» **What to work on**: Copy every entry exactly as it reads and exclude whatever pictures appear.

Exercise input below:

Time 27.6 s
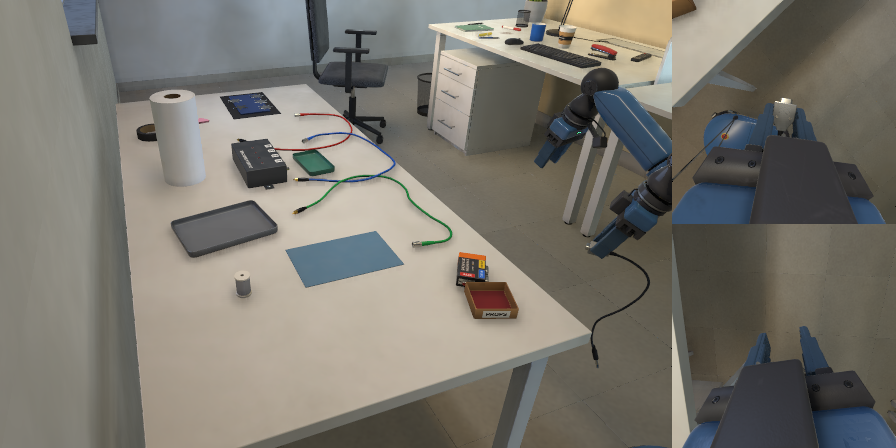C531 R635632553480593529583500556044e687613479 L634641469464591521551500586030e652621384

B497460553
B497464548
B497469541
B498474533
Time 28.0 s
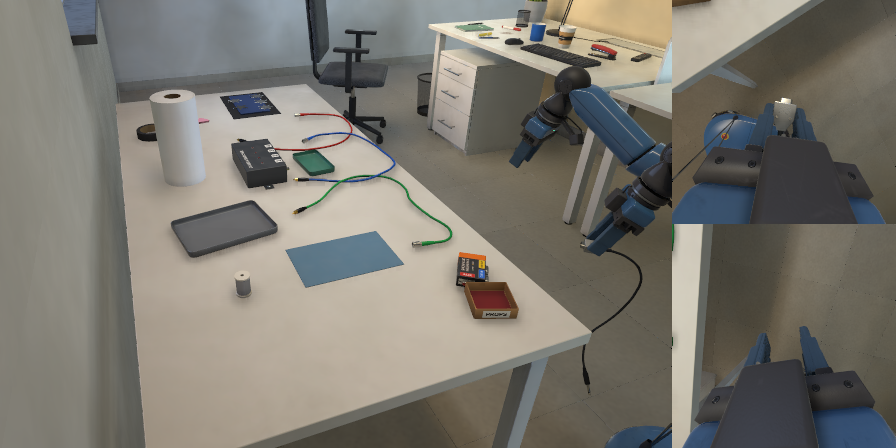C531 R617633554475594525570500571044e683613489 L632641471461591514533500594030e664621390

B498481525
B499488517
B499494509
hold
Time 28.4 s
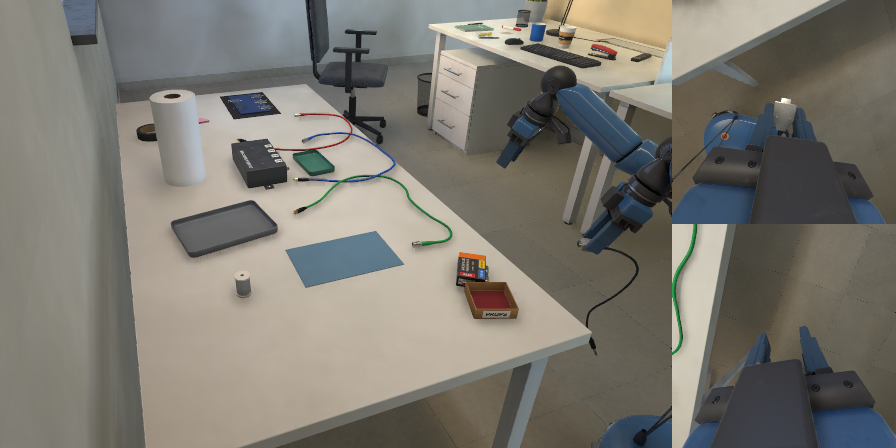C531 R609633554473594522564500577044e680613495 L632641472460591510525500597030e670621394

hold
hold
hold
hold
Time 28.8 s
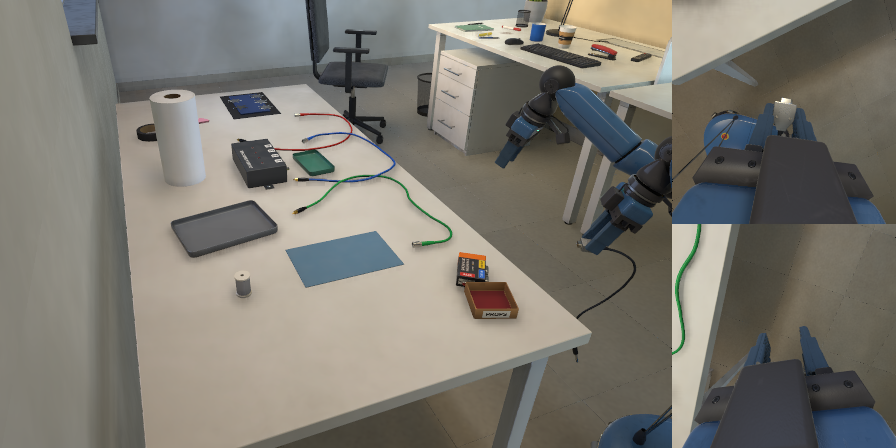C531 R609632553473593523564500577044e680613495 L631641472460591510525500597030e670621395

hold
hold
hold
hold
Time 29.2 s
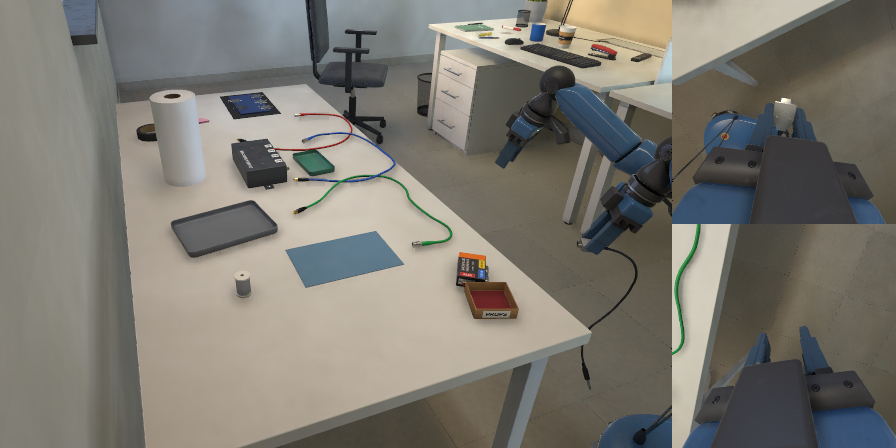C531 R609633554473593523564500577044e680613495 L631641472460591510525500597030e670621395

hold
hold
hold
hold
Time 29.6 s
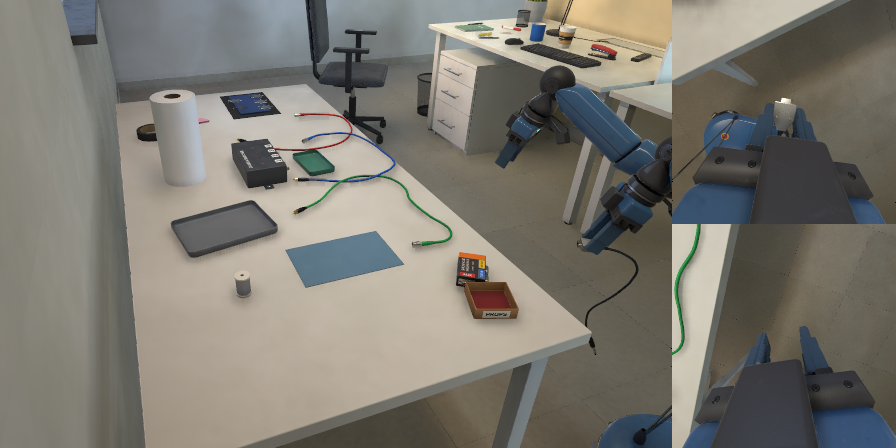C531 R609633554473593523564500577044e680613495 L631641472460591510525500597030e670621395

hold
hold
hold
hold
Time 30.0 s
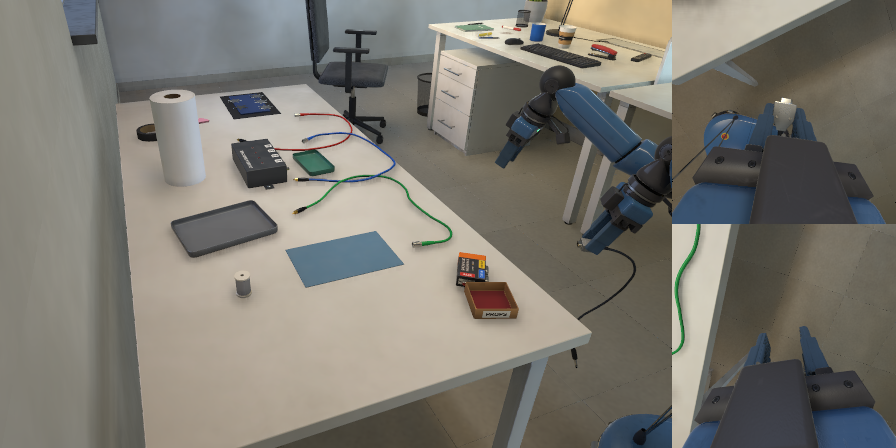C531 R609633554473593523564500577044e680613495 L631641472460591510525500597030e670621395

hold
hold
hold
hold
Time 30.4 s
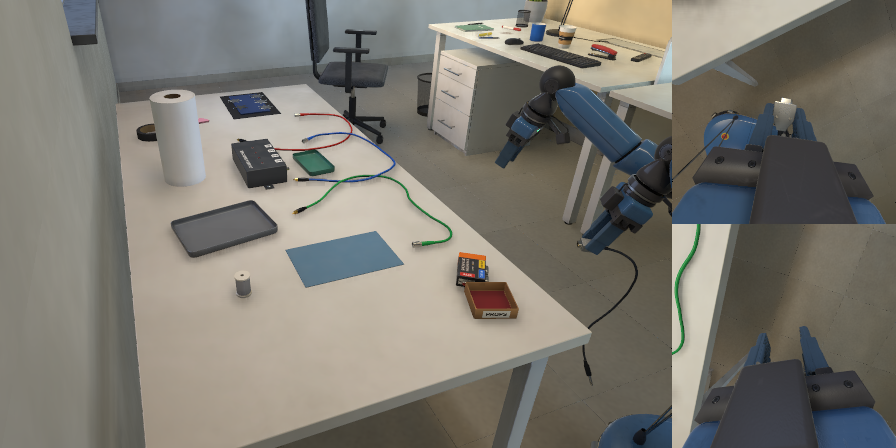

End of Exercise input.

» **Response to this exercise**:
Time 27.6 s
C531 R635632553480593529583500556044e687613479 L634641469464591521551500586030e652621384

B497460553
B497464548
B497469541
B498474533
Time 28.0 s
C531 R617633554475594525570500571044e683613489 L632641471461591514533500594030e664621390

B498481525
B499488517
B499494509
hold
Time 28.4 s
C531 R609633554473594522564500577044e680613495 L632641472460591510525500597030e670621394

hold
hold
hold
hold
Time 28.8 s
C531 R609632553473593523564500577044e680613495 L631641472460591510525500597030e670621395

hold
hold
hold
hold
Time 29.2 s
C531 R609633554473593523564500577044e680613495 L631641472460591510525500597030e670621395

hold
hold
hold
hold
Time 29.6 s
C531 R609633554473593523564500577044e680613495 L631641472460591510525500597030e670621395

hold
hold
hold
hold
Time 30.0 s
C531 R609633554473593523564500577044e680613495 L631641472460591510525500597030e670621395

hold
hold
hold
hold
Time 30.4 s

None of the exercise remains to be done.